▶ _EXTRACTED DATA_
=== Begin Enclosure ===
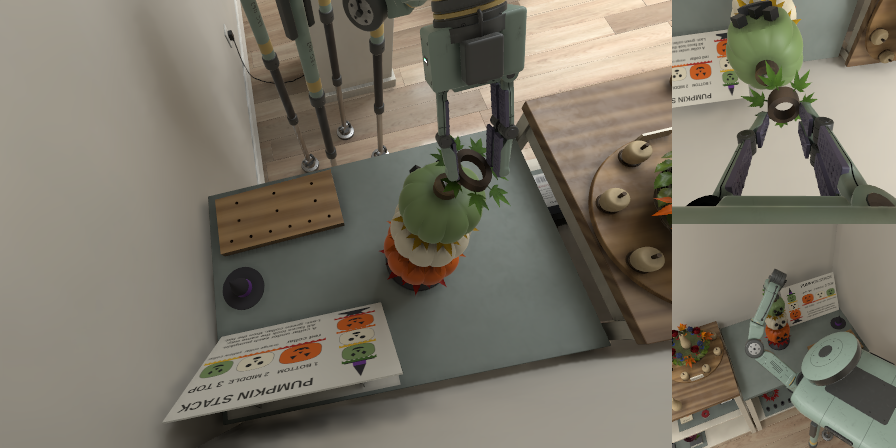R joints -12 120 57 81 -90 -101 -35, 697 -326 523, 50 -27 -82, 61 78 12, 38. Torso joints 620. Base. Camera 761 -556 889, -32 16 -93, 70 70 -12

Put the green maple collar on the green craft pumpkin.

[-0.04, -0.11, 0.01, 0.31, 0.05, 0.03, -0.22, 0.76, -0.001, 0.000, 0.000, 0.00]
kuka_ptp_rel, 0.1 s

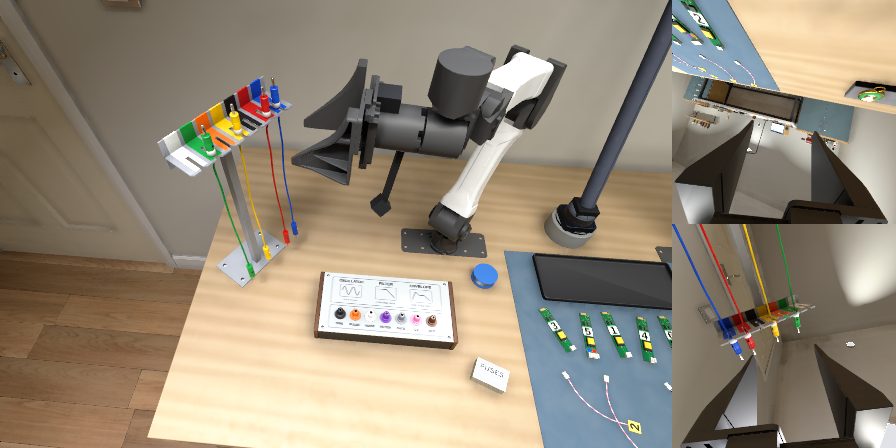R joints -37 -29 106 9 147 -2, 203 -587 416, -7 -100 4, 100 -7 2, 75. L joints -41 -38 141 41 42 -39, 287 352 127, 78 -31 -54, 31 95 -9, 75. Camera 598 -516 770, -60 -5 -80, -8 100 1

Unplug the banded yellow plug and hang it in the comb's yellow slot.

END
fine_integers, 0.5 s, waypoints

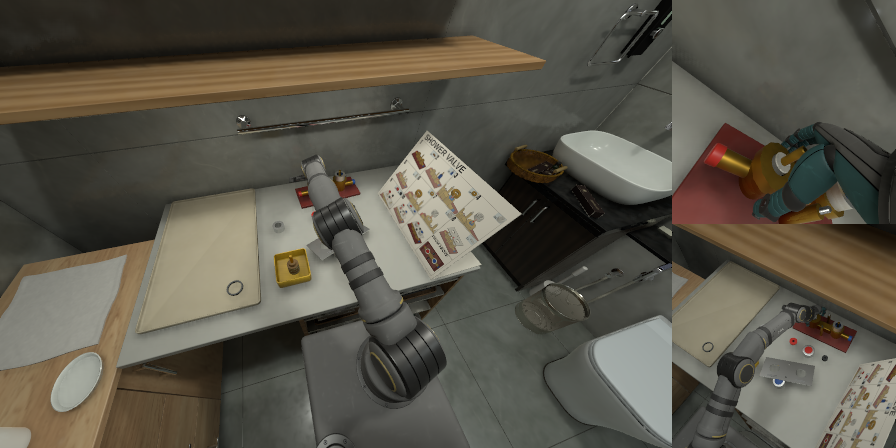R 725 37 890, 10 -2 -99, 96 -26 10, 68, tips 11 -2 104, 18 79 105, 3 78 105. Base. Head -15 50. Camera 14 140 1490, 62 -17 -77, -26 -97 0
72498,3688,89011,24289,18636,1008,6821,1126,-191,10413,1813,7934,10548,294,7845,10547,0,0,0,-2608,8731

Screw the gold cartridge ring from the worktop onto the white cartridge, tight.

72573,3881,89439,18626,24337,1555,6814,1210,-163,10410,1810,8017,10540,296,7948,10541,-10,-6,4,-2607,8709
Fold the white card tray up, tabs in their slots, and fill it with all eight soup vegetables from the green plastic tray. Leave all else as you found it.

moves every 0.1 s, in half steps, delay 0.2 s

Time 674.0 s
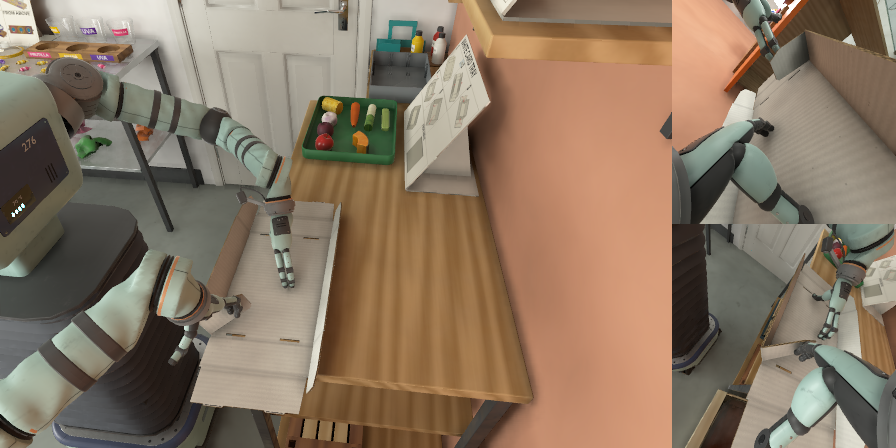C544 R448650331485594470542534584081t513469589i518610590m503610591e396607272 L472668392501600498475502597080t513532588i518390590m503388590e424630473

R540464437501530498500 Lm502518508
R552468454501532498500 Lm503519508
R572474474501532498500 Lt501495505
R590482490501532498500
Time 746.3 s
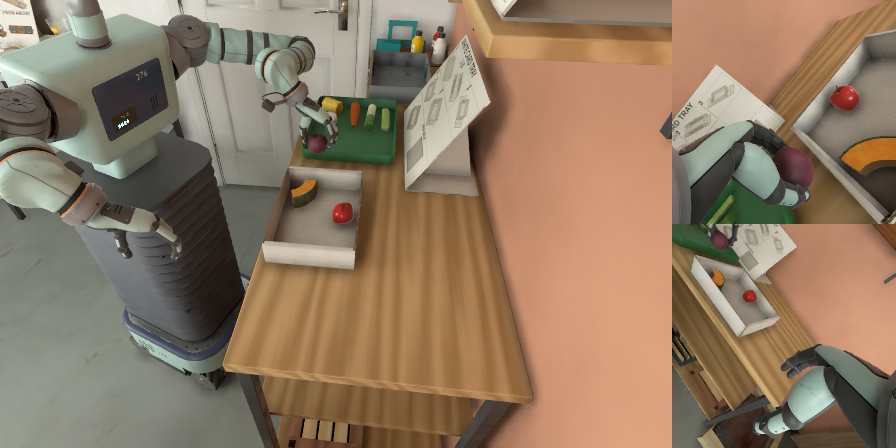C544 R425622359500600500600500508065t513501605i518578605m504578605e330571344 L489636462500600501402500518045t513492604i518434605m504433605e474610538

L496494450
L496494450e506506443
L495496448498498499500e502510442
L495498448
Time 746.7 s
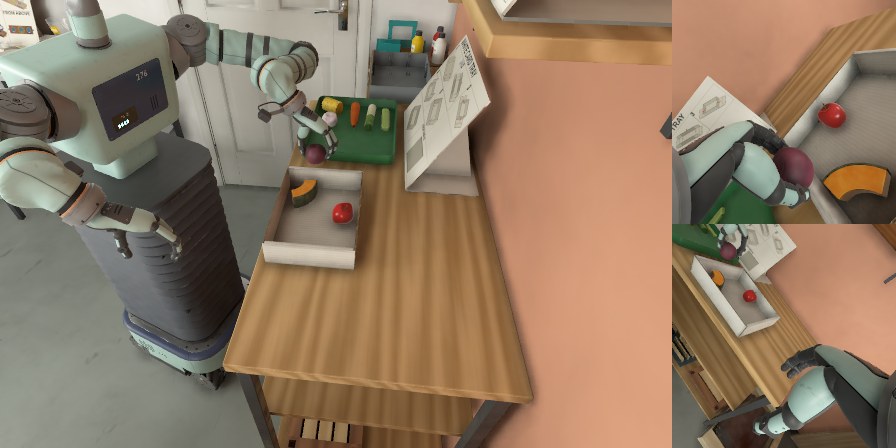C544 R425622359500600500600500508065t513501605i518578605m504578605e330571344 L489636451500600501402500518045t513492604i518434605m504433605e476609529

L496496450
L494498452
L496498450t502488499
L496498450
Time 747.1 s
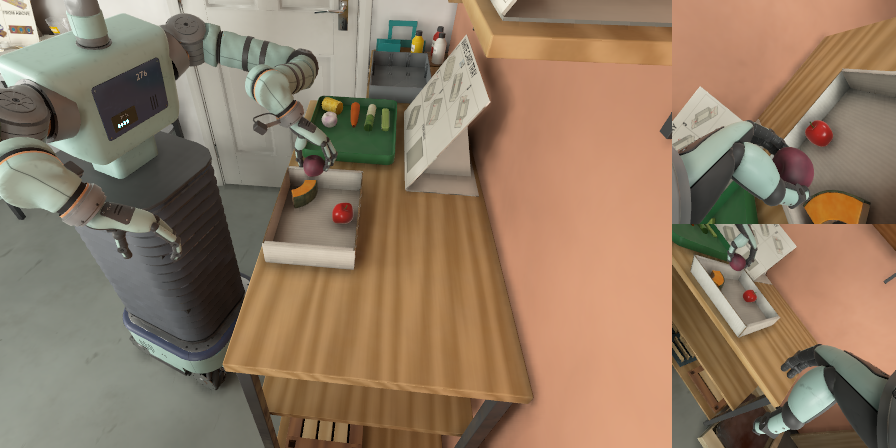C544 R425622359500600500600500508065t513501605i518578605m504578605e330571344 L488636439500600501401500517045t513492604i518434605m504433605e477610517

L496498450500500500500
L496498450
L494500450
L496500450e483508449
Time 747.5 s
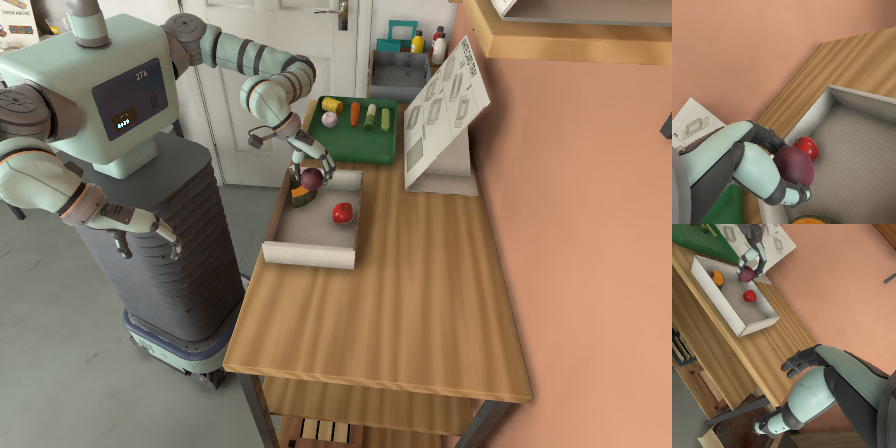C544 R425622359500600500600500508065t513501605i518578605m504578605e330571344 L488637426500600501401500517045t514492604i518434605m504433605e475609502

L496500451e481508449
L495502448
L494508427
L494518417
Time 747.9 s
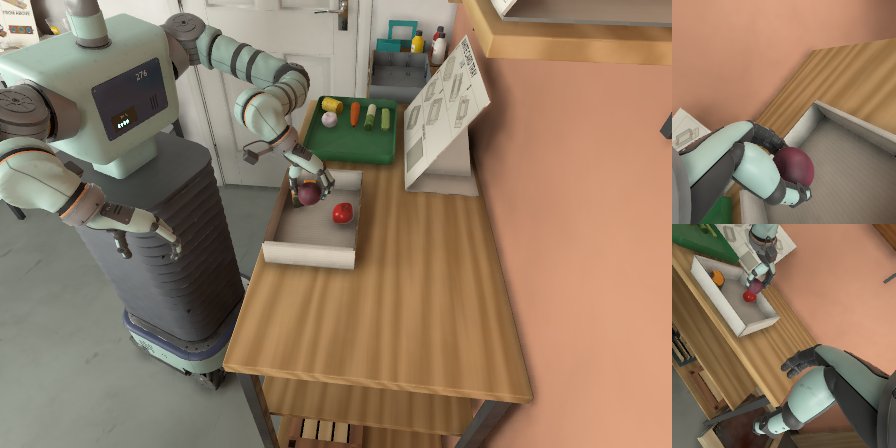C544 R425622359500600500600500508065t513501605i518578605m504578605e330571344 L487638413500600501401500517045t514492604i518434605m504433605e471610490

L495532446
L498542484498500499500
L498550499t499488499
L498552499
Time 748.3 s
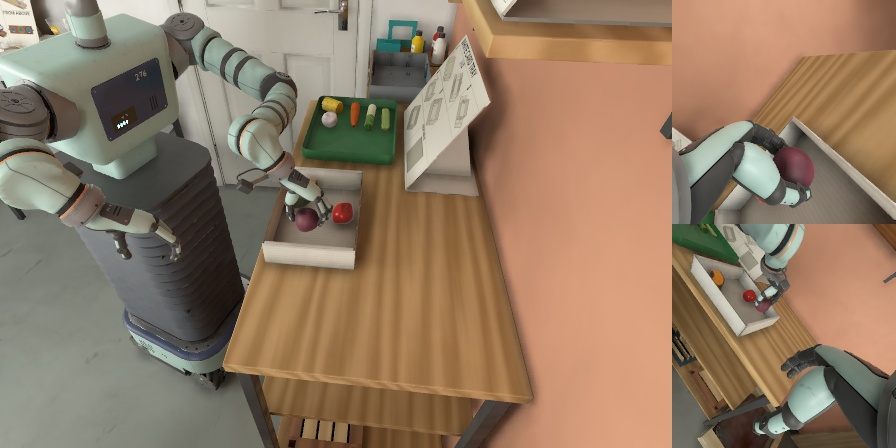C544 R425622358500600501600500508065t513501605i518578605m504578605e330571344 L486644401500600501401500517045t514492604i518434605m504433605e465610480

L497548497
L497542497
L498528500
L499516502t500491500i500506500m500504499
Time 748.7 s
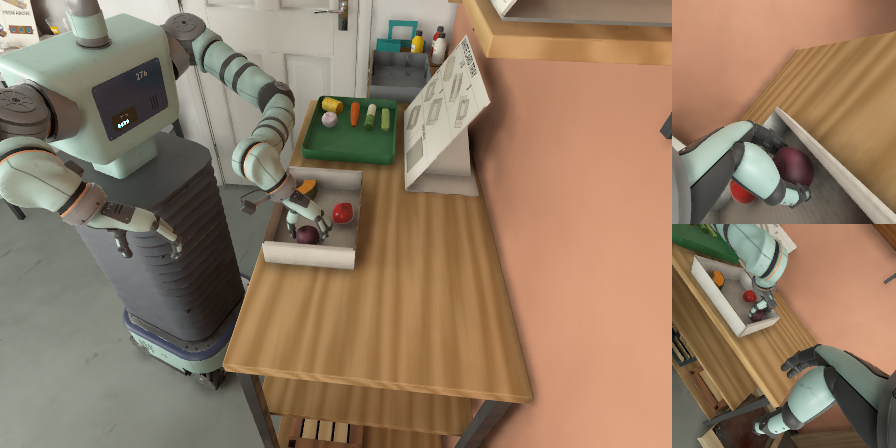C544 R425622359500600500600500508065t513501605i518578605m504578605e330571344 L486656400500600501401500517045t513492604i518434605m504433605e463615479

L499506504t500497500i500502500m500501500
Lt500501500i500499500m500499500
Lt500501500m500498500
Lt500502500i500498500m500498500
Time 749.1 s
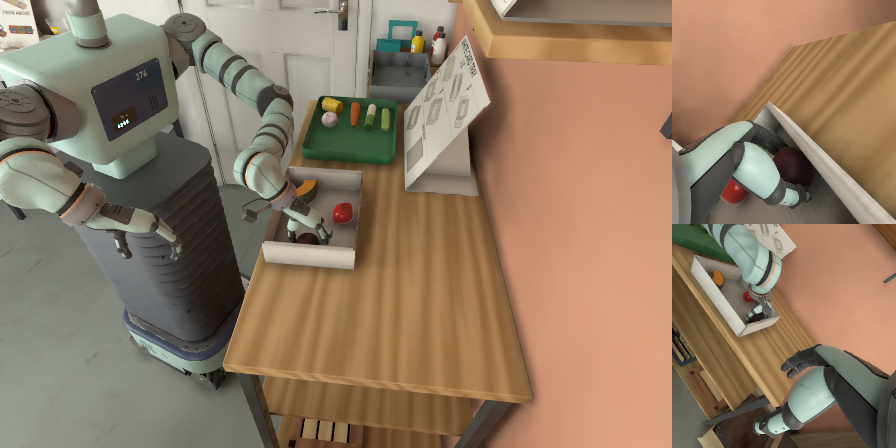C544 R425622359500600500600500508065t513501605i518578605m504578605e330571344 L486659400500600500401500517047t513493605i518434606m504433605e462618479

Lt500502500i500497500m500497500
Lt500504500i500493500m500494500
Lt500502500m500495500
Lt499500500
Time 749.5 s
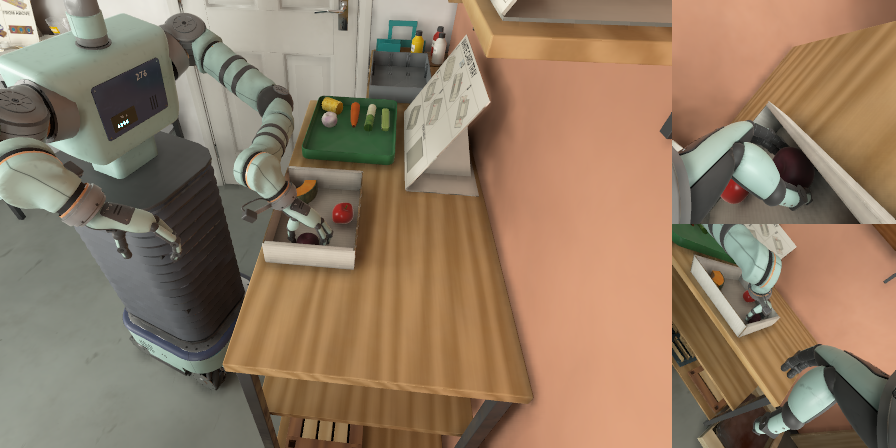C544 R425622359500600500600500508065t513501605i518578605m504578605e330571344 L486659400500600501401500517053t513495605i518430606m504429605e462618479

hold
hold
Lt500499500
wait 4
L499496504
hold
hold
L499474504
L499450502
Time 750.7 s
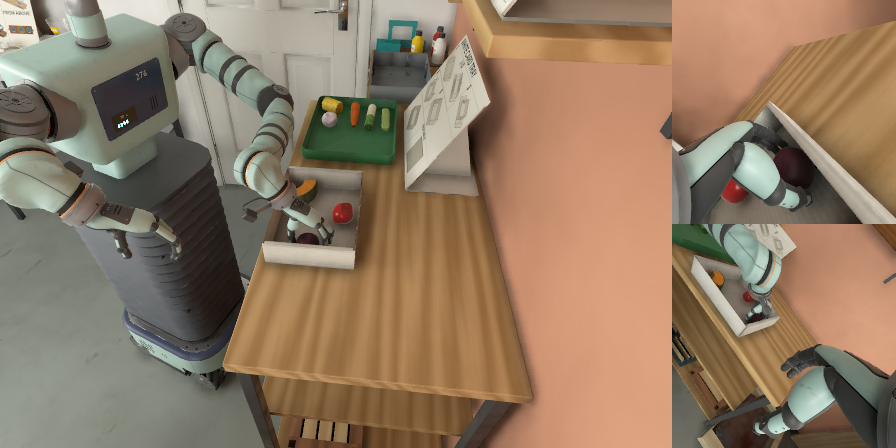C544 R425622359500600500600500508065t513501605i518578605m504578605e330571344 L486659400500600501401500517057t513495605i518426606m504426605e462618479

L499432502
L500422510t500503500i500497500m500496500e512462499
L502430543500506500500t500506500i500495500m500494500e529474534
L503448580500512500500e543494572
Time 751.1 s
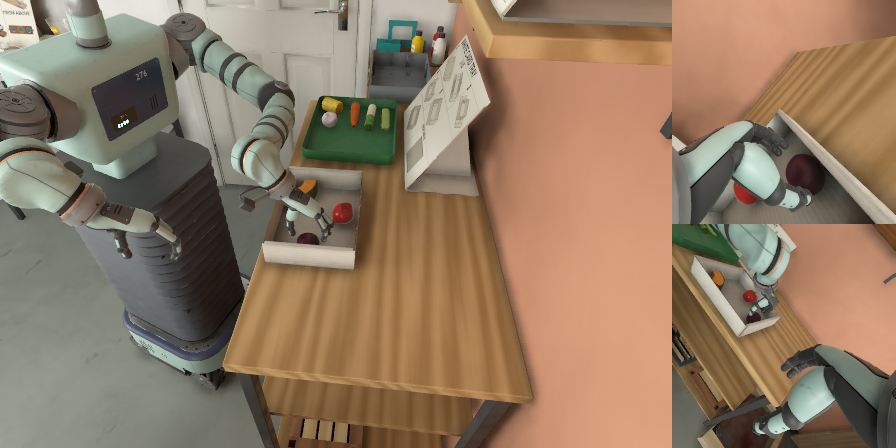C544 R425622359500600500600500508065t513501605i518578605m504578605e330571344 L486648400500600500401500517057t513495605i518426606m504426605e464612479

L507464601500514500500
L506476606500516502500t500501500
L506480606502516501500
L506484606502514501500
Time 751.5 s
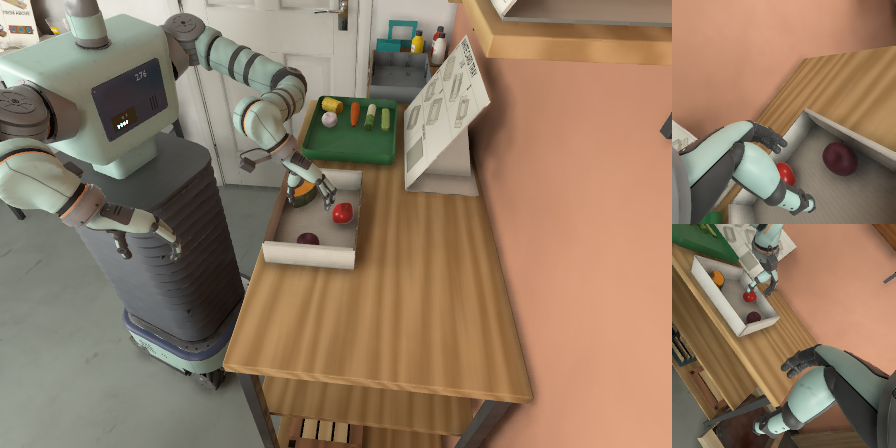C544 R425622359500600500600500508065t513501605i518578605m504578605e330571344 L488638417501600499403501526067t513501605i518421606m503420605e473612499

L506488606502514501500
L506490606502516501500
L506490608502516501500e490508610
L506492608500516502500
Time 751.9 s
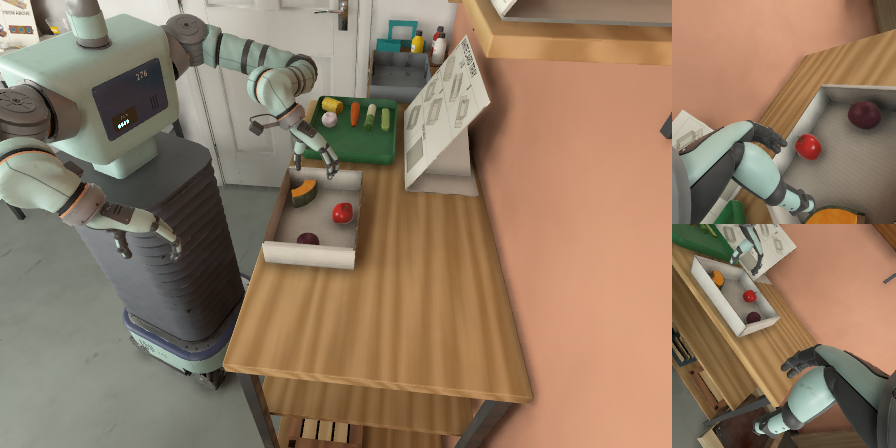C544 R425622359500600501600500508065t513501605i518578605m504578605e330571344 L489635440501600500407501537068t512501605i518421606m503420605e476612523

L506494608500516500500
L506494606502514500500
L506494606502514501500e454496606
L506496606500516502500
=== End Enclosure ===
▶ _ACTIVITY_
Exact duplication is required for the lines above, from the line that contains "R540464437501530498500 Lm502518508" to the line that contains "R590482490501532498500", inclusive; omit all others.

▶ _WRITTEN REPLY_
R540464437501530498500 Lm502518508
R552468454501532498500 Lm503519508
R572474474501532498500 Lt501495505
R590482490501532498500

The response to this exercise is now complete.